Afgani/Abduh çizgisinin vücut bulan ıslah çabası zincirinin son halkası olarak adlandırıldığına dikkat çeken Toprak, ıslaha nereden başlanacağı sorusuna ise şu şekilde yanıt aradı: "İnsan, aile, cemaat ve topluma dönük ıslah çabası düşünce, itikat, ibadet ve ahlak boyutlarını ihtiva etmelidir. Bu bir yönüyle kişinin kendini gerçekleştirmesi şeklinde şahsa bakan yüzü ifade etmekte iken bir yönüyle de en küçük sosyal birim olan ailenin sağlam kılınmasını ifade etmektedir. Yine sahih birliktelik bilinci anlamında cemaat'e bakan bir yönü olduğu gibi genel toplumun salahına bakan bir yönü de vardır."
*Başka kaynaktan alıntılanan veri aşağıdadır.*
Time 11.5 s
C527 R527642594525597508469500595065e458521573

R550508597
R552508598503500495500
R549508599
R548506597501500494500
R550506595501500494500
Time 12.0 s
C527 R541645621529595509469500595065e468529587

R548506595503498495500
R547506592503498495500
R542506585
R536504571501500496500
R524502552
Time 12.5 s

Toplumsal ıslahta perspektif sorunu
İkinci panelist olarak söz alan Ramazan Çelikal ise, konuşmasında genel olarak toplumsal ıslahta perspektif sorunu ve mevcut yaklaşımları değerlendirdi.
Küfrün bir sonucunun ifsad olduğu gibi ıslahın da imanın doğal bir sonucu olduğunu vurgulayan Çelikal, Allah'ın korunmasını istediği beş husus olan mal, can, din, nesil ve aklın korunmasının ıslahın bir sonucu olduğunu söyledi.
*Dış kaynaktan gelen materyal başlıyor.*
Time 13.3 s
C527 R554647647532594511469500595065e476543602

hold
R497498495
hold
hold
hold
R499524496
Çelikal toplumsal ıslahta perspektif sorunu bağlamında şu tespitlerde bulundu:
-Islah sorumluluğu belli zaman ve şartlara bağlı olmamalı. Duruşumuz her durumda ıslah eden pozisyonda olmalı. Evde, İşyerinde, okulda, pazarda, cezaevinde pozisyonumuz değişmemeli. Maskeler kullanmamalıyız. Evde despot, sohbet halkasında mütevazi, davetçi görüntüsü ayrı, normal yaşantı da ayrı olunarak ıslah sorumluluğu yerine getirilmiş olmaz.
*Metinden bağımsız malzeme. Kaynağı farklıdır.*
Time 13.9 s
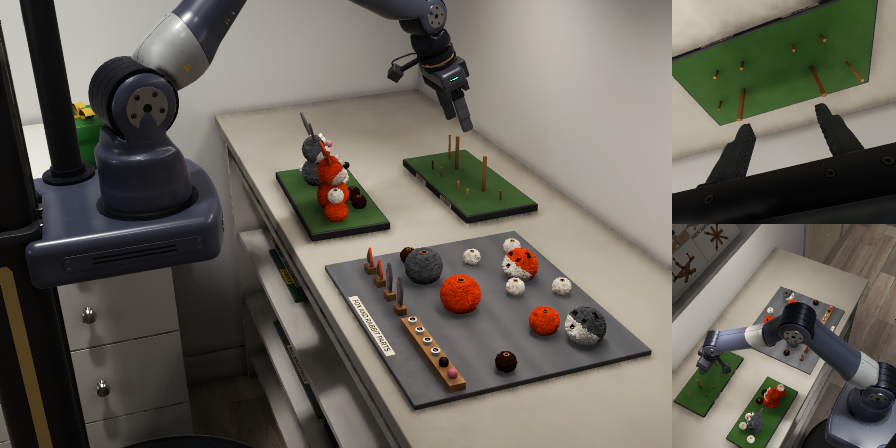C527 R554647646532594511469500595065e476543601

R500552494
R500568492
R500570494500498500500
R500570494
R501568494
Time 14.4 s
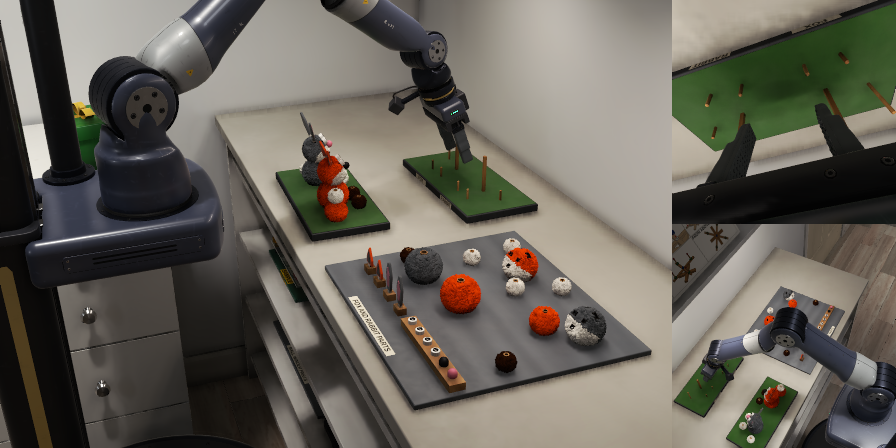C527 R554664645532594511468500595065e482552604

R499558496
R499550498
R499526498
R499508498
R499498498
-Islah gönülleri fethetmekle olur. Sadece toprakları fethetmenin sonucu hiçbir zaman gerçek bir ıslah olmadı.
-İktidarı ele geçirmekle ıslah olmaz. İçten-dışa, kişiden-topluma, toplumdan-yönetime şeklinde olursa ancak o zaman gerçek ıslah olur. Islah süreci; kişi, aile, cemaat ve toplum sıralamasını takip eder.
-Bizler hidayeti taşımakla görevliyiz. Yani bir nevi başkasının yükünü taşıyoruz, hava atmamıza hiç gerek yok. Hz. Peygamber çıkarıldığı Mekke'ye mütevazı olarak girmiştir.
-Hidayet Allah'a mahsustur. Allah (cc) diriden ölüyü-ölüden de diriyi çıkarandır.
"Mustaz'af topluma sırtımızı döndük, lüks semtlere göç ettik"
Müslümanların mevcut durumunu değerlendirerek konuşmasına devam eden Çelikal, "Müslümanlar olarak bu topraklarda iyi sınav verdiğimiz söylenemez. Türkiye'de 150 bin civarında STK var. Bunlardan yarısını İslami olarak kabul edersek (ki yarısından da azdır) bunların muhatap olduğu kesim toplam nüfusun en fazla % 10'una tekabül ediyor. Buna rağmen bölgemizde ulusalcılık virüsünün yayılmasına engel olamadık. Ortaya konan grupsal ve cemaatsel taassublar sonucu ıslah edici görevimizi yerine getiremedik. Ahlaki çöküş alabildiğince artmış durumda, önüne geçemedik. Lüks semtlere göç ettik. Entellektüel saplantı, hayat standartlarının sürekli nefsanîlik yönünde artması, sınıfsal saplantılarımız mazeretleriyle mustaz'af topluma ulaşamadık. Topluma umut olabilecek pratiği ortaya koyamadık. Öncelik belirlemede dünyevi kaygılar merkeze alındı. Müslümanlar, çocuklarının gelecek kaygısına düştüler. İmkânlar çoğaldı ancak ruhlar öldü." dedi.
Ümitsiz olunmaması ve toplum için umut olabilmenin önemi üzerinde de duran Çelikal, "büyük rüyalar görebilmemiz için Müslüman gibi uyumalıyız. Bir nevi abdestli yatmalıyız. Yani: Hayallerimiz oranında hazırlık yapmalıyız." şeklinde konuştu.